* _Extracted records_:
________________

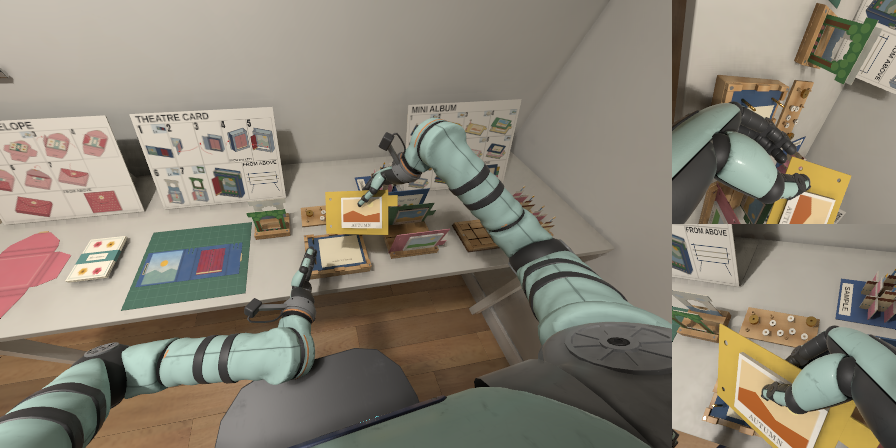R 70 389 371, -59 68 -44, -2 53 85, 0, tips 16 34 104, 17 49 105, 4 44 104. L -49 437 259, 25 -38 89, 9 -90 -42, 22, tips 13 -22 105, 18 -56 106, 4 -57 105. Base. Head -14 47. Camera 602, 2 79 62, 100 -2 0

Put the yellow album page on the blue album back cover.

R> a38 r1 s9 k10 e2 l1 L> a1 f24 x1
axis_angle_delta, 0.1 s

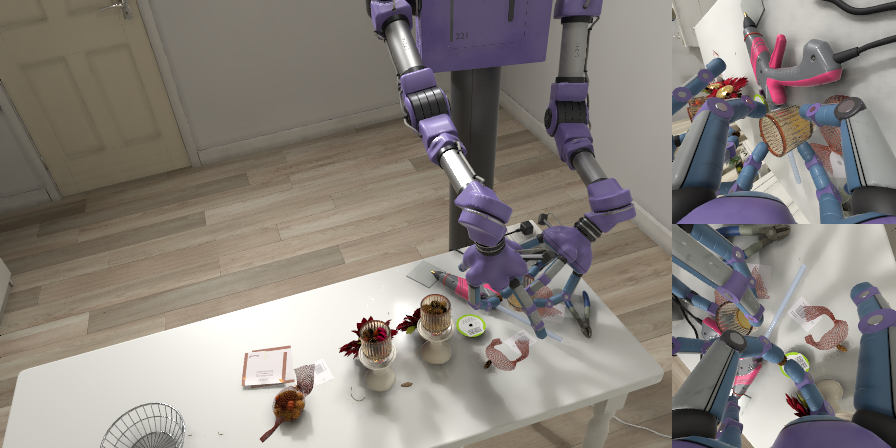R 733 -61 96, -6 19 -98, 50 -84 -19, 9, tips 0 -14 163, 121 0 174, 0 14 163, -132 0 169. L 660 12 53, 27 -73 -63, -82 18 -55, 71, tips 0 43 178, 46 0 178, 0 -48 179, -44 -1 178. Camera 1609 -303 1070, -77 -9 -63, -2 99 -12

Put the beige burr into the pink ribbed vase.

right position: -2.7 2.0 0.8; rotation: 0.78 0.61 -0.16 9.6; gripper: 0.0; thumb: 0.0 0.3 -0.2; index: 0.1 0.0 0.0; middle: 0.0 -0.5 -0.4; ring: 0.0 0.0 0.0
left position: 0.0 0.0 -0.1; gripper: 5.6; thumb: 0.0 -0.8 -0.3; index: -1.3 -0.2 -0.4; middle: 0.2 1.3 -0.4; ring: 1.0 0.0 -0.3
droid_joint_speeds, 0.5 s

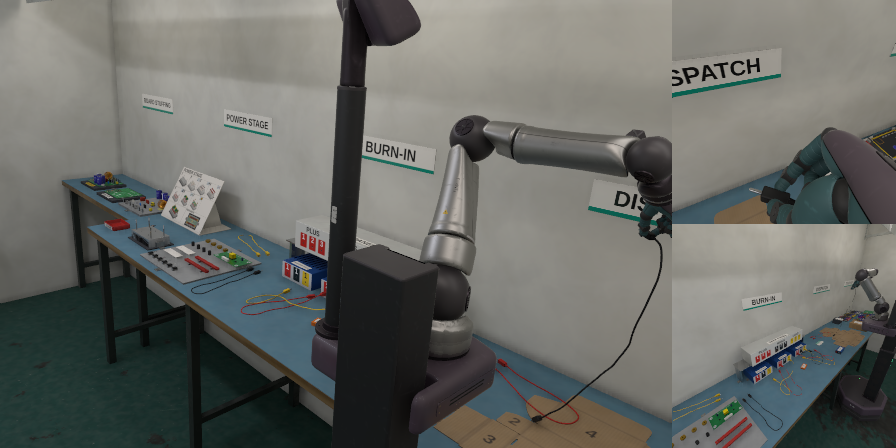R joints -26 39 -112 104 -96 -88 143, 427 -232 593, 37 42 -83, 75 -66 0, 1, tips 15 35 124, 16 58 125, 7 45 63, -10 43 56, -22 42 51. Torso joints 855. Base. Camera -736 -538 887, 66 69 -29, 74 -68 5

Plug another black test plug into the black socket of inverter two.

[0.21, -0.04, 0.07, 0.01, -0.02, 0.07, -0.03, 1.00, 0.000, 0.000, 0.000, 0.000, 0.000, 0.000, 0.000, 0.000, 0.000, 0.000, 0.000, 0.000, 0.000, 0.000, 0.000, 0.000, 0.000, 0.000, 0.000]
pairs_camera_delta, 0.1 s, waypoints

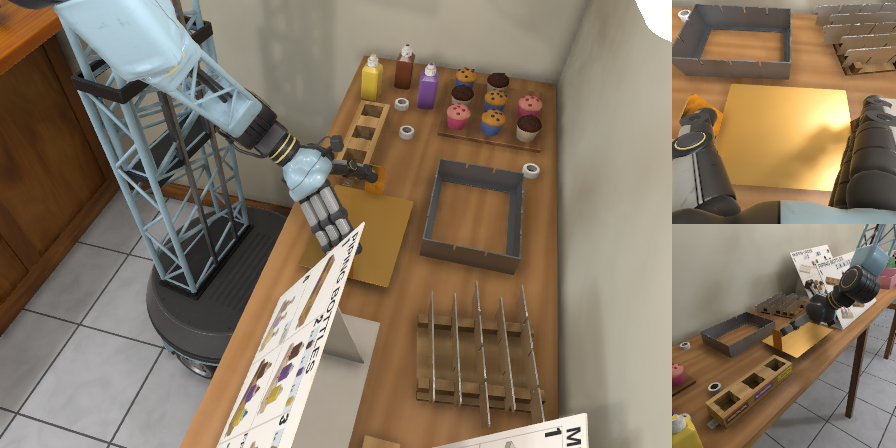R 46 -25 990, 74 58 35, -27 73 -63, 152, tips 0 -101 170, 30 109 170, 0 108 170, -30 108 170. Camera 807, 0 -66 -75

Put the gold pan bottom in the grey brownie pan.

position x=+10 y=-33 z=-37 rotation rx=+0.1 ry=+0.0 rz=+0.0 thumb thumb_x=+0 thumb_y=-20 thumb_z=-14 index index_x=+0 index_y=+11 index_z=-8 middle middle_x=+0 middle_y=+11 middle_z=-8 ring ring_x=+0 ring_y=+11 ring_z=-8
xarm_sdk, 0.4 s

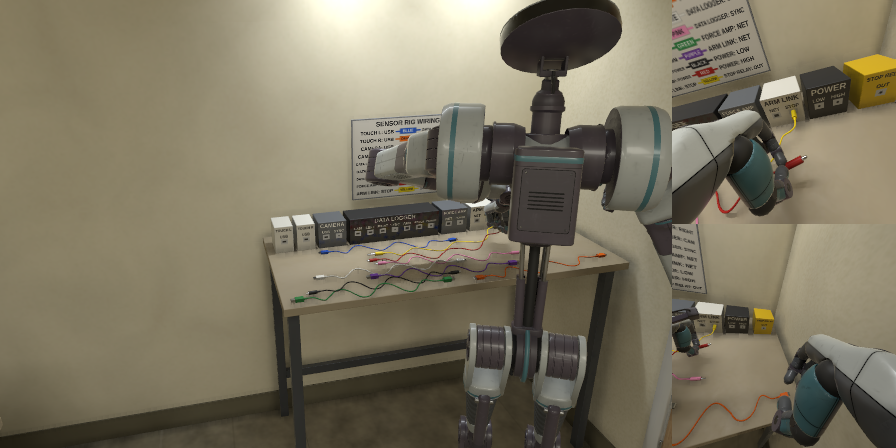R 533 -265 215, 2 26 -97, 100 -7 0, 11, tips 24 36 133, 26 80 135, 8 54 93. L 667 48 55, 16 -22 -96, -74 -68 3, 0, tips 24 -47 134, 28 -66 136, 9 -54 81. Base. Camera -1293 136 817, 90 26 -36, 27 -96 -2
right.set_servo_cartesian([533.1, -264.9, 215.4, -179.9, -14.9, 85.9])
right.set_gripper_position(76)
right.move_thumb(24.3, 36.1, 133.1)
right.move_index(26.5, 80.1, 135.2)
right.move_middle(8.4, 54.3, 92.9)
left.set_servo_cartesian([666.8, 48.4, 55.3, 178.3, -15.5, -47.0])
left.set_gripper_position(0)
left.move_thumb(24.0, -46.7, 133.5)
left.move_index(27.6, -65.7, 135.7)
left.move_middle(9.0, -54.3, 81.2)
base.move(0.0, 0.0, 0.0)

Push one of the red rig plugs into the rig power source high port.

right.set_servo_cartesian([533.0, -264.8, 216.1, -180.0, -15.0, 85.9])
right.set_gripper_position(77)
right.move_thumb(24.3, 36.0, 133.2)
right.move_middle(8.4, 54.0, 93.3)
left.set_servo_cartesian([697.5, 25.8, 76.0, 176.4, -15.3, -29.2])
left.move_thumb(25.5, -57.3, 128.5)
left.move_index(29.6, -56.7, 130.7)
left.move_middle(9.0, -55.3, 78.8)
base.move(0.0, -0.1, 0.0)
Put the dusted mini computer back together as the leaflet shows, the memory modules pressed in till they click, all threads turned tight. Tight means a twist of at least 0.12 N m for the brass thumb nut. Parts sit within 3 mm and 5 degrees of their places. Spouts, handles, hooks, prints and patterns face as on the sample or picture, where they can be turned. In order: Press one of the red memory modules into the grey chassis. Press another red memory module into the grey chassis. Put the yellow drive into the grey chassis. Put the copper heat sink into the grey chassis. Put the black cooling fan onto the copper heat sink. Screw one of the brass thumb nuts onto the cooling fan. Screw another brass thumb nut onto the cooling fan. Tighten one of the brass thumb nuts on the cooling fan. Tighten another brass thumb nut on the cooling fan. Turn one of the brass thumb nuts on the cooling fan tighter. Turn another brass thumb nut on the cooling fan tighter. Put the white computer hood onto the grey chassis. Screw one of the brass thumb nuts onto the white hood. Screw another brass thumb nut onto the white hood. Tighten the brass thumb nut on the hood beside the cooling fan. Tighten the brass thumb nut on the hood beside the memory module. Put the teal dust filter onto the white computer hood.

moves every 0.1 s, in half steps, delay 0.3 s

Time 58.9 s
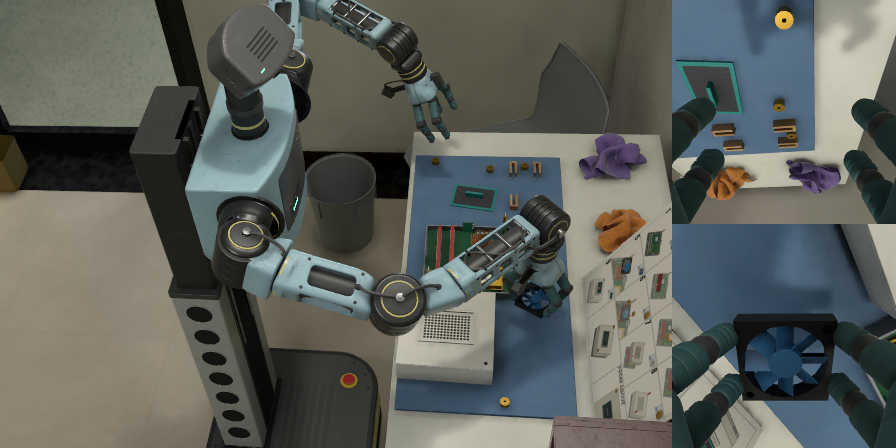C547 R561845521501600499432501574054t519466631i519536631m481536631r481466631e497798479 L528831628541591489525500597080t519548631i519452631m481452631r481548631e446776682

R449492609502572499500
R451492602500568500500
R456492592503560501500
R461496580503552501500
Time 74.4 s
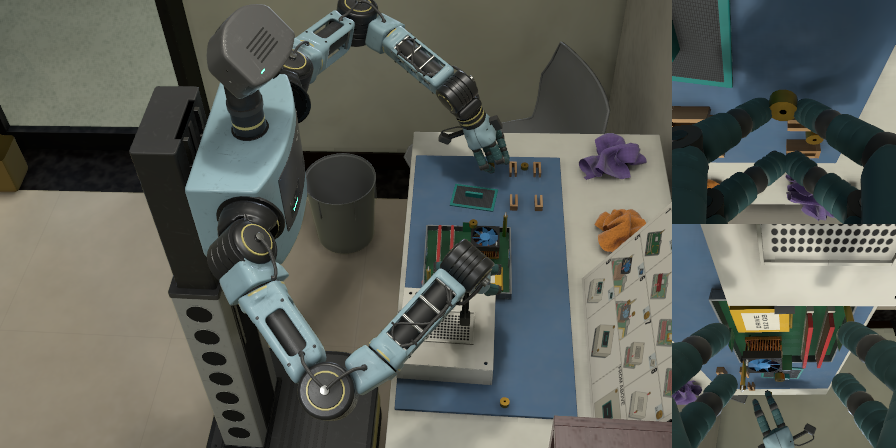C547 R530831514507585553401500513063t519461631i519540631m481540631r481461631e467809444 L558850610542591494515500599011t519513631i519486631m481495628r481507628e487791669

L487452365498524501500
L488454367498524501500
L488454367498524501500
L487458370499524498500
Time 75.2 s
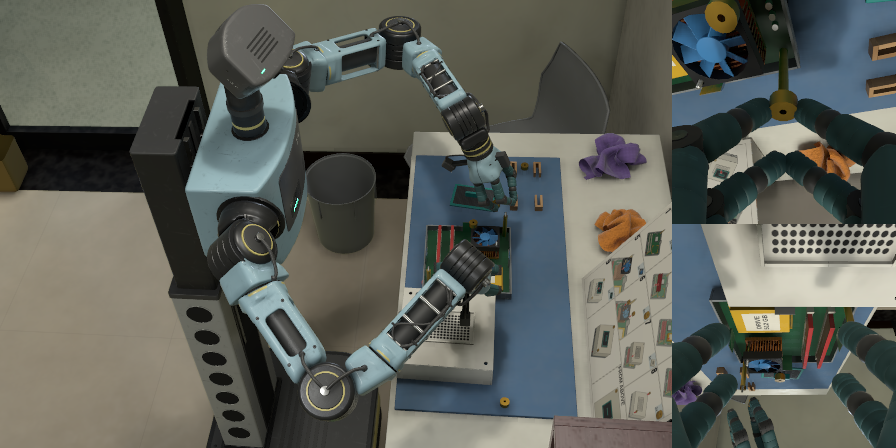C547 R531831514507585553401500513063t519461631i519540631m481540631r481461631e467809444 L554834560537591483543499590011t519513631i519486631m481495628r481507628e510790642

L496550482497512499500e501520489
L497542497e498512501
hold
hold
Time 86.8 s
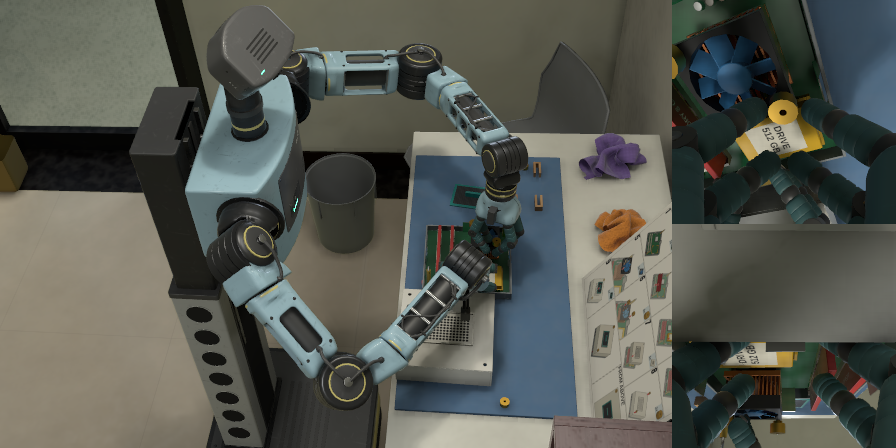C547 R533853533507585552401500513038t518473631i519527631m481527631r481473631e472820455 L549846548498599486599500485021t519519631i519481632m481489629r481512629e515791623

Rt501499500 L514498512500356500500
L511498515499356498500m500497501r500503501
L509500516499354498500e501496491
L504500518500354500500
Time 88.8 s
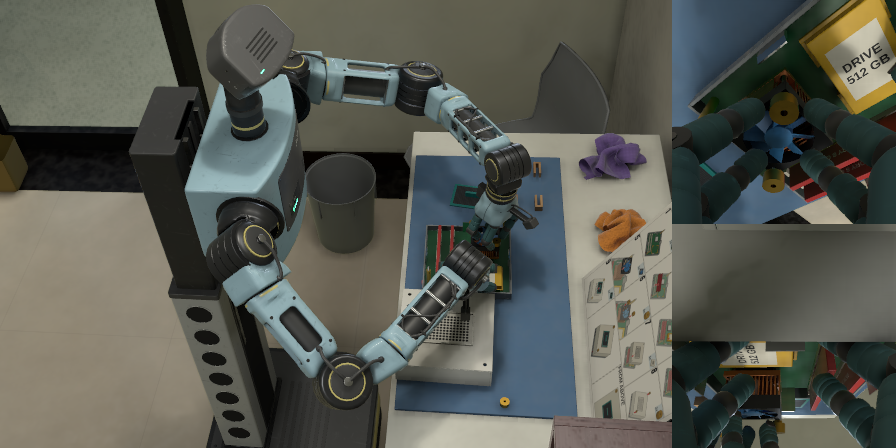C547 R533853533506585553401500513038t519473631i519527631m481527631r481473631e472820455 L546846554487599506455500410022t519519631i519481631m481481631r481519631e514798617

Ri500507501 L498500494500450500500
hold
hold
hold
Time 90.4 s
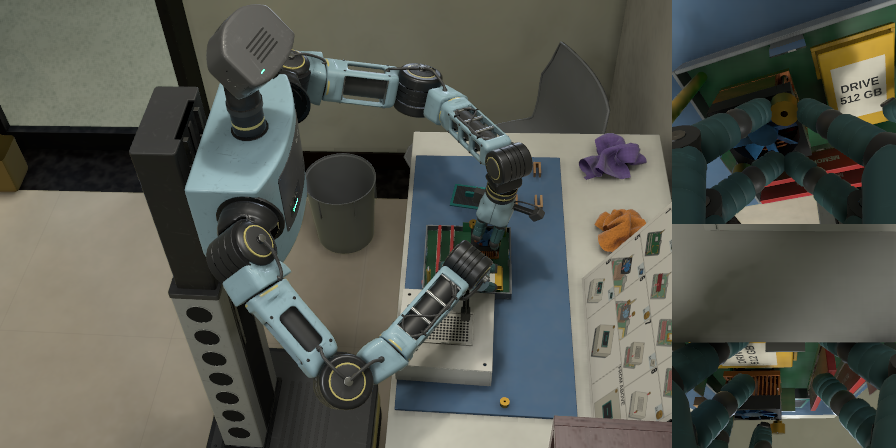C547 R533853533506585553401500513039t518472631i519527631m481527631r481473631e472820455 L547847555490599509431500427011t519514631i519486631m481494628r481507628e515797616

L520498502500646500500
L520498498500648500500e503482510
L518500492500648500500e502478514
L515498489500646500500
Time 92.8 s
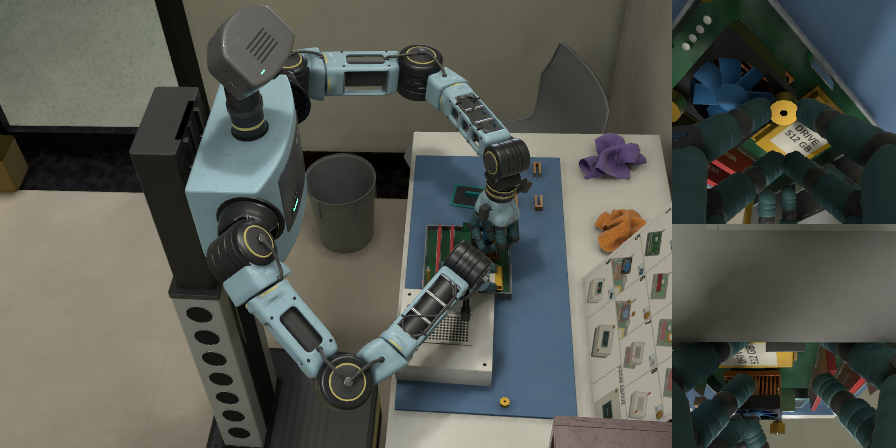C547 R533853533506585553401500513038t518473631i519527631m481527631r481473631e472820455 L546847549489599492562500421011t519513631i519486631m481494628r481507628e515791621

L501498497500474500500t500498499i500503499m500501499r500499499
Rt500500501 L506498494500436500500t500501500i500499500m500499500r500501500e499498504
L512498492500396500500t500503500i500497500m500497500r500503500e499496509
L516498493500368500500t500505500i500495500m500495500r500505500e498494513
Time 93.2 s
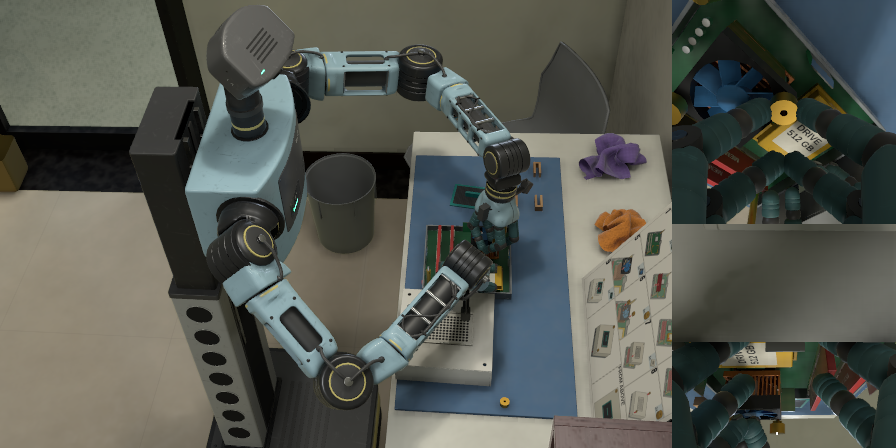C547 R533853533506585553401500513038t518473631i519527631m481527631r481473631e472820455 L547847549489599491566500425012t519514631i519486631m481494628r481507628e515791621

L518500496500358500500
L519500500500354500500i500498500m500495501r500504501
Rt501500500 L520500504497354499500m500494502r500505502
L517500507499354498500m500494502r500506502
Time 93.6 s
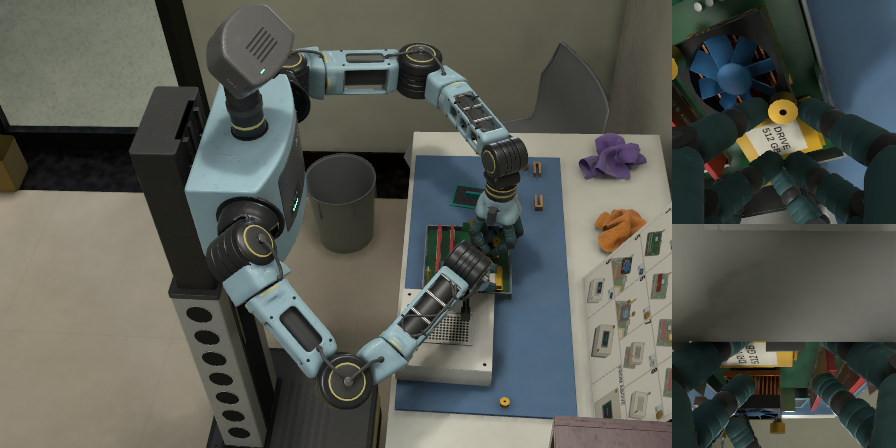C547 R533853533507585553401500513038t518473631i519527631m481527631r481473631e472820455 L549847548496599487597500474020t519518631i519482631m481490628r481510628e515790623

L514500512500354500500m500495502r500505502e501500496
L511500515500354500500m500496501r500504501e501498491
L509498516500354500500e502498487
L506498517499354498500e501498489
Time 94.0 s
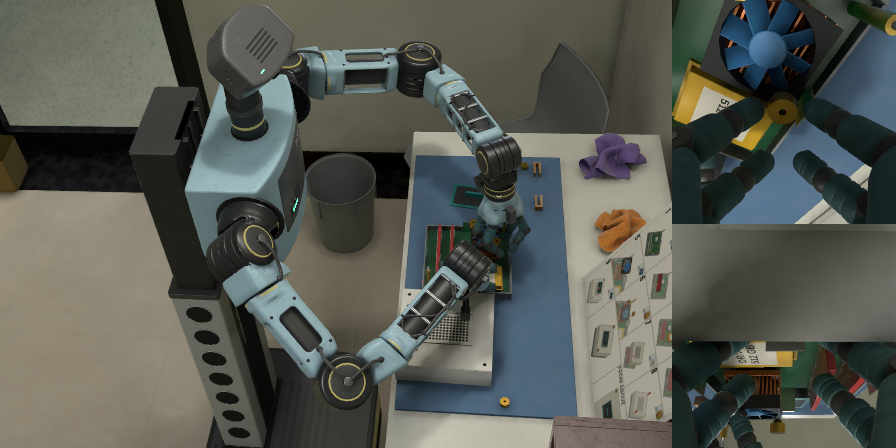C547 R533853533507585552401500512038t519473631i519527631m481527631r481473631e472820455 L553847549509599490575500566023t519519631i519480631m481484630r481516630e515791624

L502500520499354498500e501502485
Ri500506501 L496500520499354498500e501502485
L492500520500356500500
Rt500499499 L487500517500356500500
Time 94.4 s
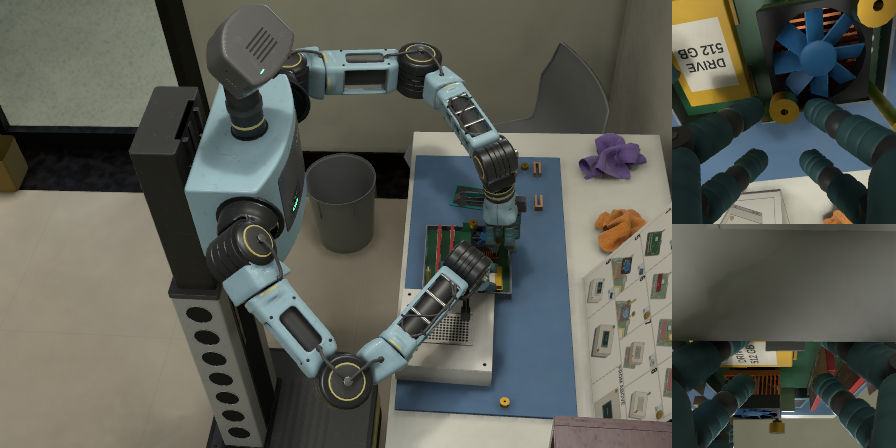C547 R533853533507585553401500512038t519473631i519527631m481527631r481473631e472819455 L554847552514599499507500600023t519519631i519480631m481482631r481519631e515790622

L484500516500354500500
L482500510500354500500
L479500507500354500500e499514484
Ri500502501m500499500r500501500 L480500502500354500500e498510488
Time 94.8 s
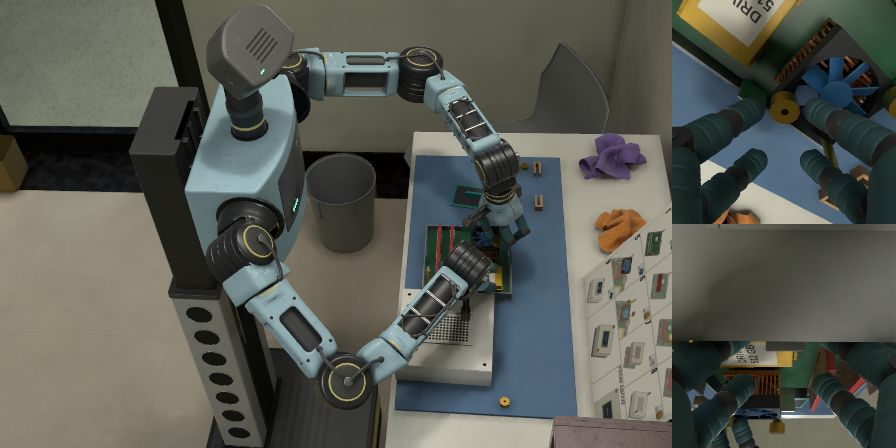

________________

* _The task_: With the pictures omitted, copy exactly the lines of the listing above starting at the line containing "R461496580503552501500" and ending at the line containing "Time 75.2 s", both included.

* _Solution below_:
R461496580503552501500
Time 74.4 s
C547 R530831514507585553401500513063t519461631i519540631m481540631r481461631e467809444 L558850610542591494515500599011t519513631i519486631m481495628r481507628e487791669

L487452365498524501500
L488454367498524501500
L488454367498524501500
L487458370499524498500
Time 75.2 s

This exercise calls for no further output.